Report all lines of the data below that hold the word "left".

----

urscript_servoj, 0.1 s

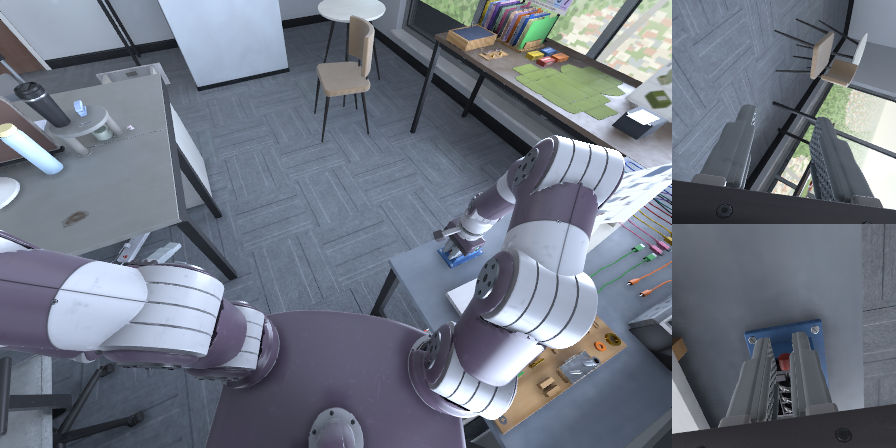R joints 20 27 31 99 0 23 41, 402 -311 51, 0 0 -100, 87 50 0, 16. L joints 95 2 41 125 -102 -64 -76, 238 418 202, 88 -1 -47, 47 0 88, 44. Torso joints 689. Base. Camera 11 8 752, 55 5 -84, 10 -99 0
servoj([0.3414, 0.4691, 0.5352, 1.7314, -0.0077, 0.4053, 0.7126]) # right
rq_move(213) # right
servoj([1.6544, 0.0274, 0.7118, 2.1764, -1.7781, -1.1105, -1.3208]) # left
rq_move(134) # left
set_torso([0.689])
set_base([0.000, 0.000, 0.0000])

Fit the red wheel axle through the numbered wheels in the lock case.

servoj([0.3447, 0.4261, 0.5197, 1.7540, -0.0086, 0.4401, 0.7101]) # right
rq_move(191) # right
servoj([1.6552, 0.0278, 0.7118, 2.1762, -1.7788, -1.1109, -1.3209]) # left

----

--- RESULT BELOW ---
servoj([1.6544, 0.0274, 0.7118, 2.1764, -1.7781, -1.1105, -1.3208]) # left
rq_move(134) # left
servoj([1.6552, 0.0278, 0.7118, 2.1762, -1.7788, -1.1109, -1.3209]) # left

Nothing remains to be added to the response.